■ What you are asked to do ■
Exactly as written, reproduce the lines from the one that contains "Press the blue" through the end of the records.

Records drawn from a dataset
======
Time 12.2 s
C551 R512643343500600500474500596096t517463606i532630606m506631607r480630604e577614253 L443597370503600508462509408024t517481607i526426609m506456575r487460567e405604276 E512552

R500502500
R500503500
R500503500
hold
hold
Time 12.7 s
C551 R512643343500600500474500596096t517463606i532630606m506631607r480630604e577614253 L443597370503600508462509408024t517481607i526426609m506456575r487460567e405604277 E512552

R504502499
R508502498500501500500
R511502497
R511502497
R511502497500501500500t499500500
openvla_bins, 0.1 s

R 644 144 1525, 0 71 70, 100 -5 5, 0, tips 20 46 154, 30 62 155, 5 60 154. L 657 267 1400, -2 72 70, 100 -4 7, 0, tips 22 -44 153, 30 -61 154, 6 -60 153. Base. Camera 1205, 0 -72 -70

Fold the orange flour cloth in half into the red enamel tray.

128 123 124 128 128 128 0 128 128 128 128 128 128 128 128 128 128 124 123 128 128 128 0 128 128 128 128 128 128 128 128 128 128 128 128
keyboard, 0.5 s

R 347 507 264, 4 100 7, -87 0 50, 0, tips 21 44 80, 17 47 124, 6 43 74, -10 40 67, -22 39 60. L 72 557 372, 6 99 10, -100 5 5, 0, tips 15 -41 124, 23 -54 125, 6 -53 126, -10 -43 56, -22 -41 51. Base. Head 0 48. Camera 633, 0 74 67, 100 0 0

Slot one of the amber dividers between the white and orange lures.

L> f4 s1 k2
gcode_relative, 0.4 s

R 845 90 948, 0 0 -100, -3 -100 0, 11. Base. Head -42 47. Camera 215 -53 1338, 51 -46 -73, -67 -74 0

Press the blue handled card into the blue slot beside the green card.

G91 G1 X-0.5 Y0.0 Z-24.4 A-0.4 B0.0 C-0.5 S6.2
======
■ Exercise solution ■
Press the blue handled card into the blue slot beside the green card.

G91 G1 X-0.5 Y0.0 Z-24.4 A-0.4 B0.0 C-0.5 S6.2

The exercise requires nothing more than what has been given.